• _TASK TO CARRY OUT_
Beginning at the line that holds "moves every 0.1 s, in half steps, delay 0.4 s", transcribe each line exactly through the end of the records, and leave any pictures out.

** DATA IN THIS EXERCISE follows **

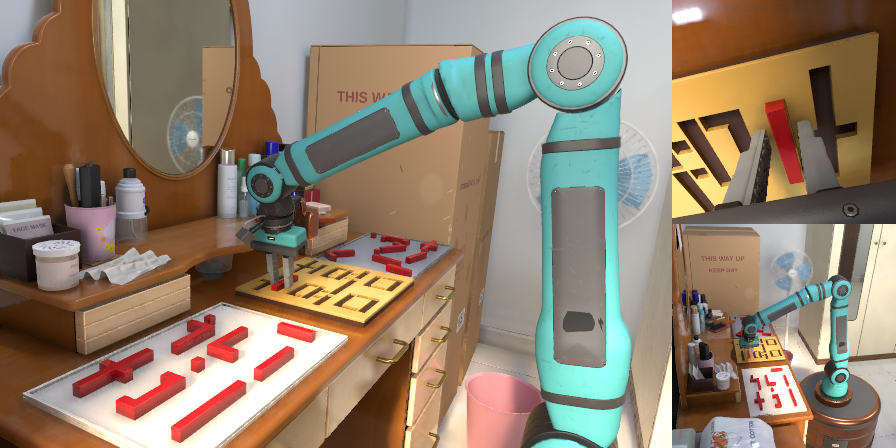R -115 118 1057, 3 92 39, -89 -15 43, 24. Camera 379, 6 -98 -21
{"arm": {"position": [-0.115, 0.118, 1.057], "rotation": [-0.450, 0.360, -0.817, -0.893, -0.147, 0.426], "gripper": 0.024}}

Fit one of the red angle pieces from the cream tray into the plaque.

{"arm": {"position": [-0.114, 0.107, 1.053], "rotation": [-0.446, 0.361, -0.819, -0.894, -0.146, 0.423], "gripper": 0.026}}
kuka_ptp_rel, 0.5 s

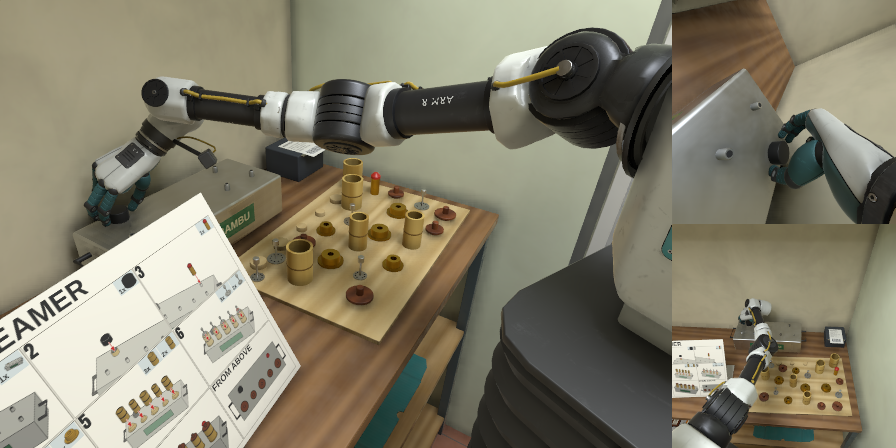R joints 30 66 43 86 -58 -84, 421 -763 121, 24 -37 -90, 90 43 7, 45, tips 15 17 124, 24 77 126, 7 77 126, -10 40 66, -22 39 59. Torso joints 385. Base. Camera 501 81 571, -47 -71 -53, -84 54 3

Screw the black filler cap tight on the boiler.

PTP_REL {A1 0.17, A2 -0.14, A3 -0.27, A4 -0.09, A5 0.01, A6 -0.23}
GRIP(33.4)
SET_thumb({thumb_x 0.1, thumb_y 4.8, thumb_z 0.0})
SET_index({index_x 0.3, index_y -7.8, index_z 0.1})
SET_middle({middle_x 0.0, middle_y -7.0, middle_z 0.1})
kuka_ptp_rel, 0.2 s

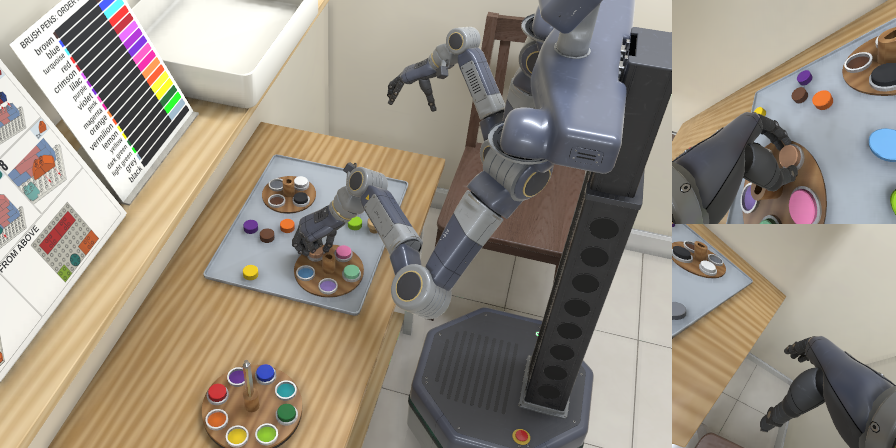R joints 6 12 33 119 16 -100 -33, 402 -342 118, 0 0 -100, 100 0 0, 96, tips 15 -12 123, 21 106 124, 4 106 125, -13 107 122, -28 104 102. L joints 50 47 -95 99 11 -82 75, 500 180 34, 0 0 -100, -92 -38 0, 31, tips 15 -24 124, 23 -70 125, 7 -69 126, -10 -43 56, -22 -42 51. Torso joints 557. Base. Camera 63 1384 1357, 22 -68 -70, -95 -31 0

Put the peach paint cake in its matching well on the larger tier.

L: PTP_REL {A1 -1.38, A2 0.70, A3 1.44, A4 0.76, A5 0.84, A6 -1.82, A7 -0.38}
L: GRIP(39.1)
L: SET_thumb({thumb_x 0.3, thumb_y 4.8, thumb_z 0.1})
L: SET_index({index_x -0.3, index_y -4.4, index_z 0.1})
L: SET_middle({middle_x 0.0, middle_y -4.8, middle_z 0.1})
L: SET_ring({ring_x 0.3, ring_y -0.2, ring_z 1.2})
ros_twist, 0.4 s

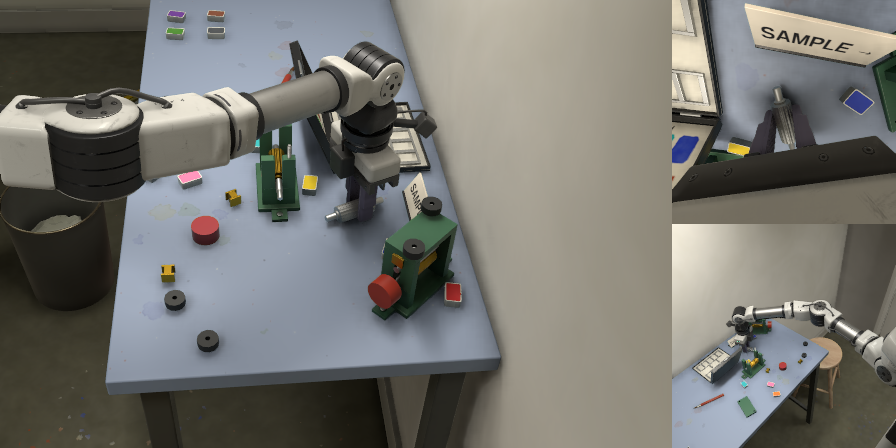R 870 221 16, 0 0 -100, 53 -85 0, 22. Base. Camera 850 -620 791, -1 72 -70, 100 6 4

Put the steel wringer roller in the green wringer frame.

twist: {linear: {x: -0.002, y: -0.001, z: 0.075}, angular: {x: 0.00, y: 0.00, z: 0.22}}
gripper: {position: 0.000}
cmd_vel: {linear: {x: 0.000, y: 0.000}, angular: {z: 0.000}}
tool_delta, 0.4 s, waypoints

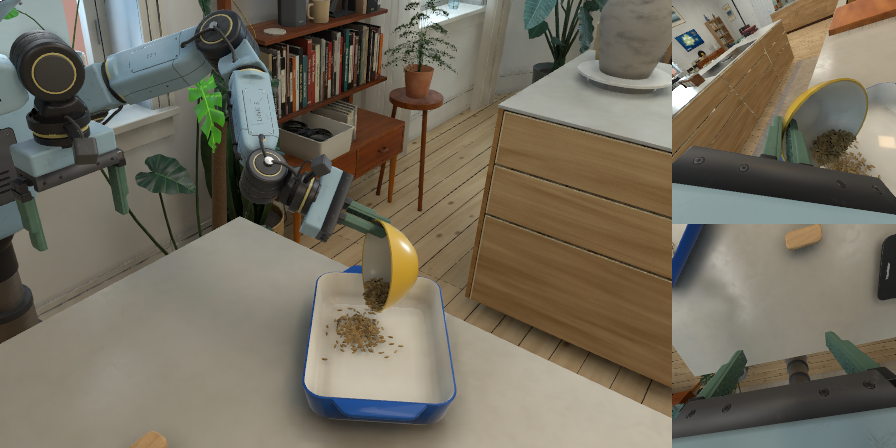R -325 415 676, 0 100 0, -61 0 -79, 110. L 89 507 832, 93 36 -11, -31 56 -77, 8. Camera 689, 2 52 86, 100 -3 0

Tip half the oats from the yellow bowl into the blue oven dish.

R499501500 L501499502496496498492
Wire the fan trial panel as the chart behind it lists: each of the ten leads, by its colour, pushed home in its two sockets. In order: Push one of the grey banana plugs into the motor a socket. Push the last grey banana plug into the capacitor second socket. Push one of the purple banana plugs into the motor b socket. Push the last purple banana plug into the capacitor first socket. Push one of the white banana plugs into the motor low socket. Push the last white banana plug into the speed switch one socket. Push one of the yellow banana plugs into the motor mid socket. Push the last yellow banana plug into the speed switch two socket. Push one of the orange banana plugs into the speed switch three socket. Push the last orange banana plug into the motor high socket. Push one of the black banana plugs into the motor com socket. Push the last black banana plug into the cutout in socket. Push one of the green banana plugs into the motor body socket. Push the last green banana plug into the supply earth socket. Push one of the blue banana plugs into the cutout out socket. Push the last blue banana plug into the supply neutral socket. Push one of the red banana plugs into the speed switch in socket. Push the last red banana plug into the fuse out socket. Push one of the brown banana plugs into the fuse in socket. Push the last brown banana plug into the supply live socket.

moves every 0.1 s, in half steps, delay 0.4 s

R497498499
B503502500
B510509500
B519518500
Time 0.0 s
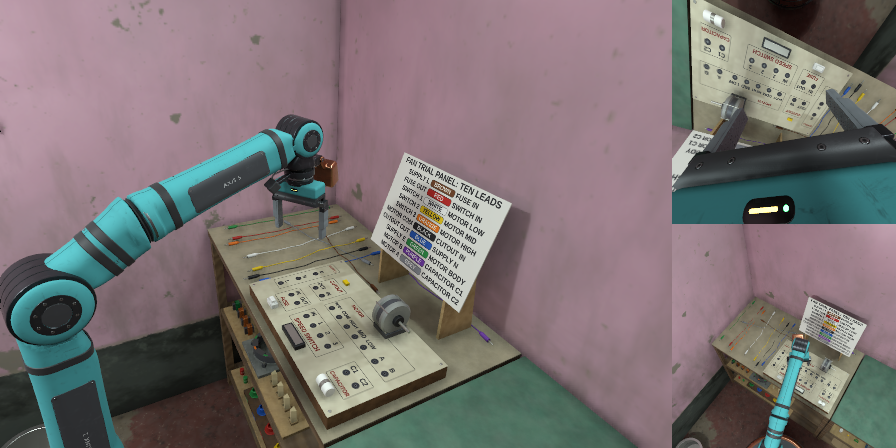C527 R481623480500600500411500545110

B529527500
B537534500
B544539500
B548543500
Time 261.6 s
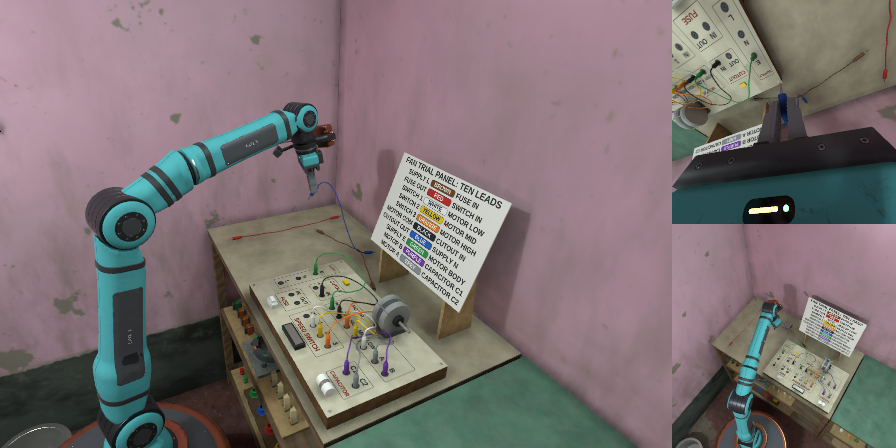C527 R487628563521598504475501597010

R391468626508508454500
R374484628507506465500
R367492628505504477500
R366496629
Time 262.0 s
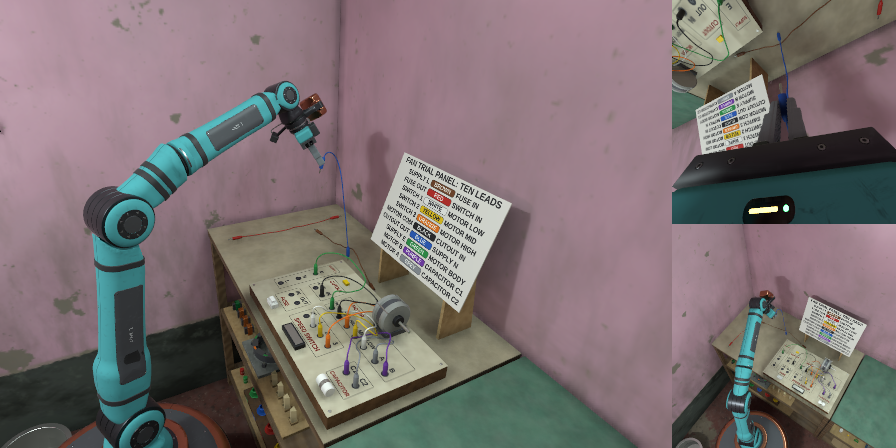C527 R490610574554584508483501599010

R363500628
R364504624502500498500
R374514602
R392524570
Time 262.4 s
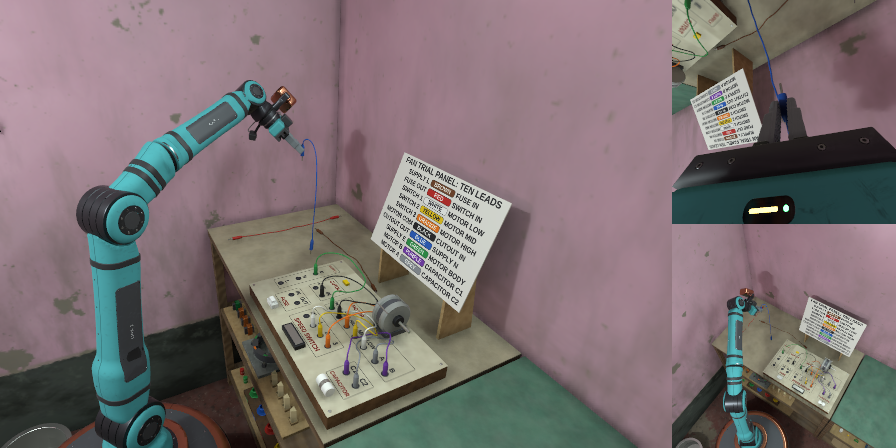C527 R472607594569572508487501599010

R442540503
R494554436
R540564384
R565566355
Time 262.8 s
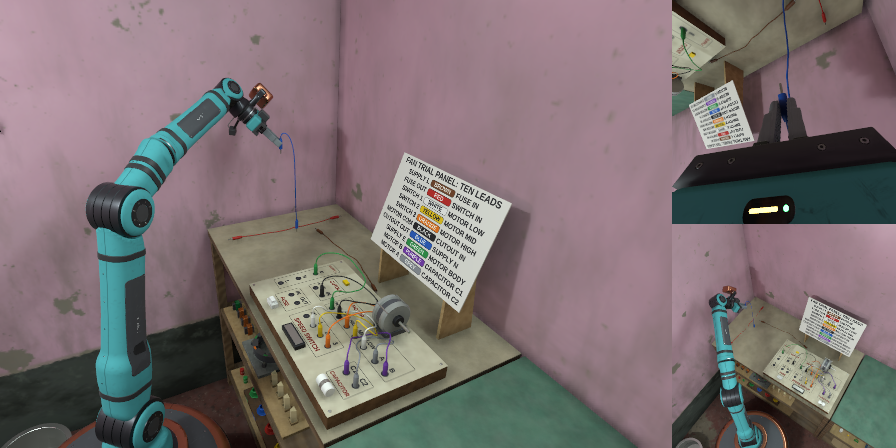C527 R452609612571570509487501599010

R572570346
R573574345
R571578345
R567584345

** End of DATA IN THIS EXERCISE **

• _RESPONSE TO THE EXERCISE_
moves every 0.1 s, in half steps, delay 0.4 s

R497498499
B503502500
B510509500
B519518500
Time 0.0 s
C527 R481623480500600500411500545110

B529527500
B537534500
B544539500
B548543500
Time 261.6 s
C527 R487628563521598504475501597010

R391468626508508454500
R374484628507506465500
R367492628505504477500
R366496629
Time 262.0 s
C527 R490610574554584508483501599010

R363500628
R364504624502500498500
R374514602
R392524570
Time 262.4 s
C527 R472607594569572508487501599010

R442540503
R494554436
R540564384
R565566355
Time 262.8 s
C527 R452609612571570509487501599010

R572570346
R573574345
R571578345
R567584345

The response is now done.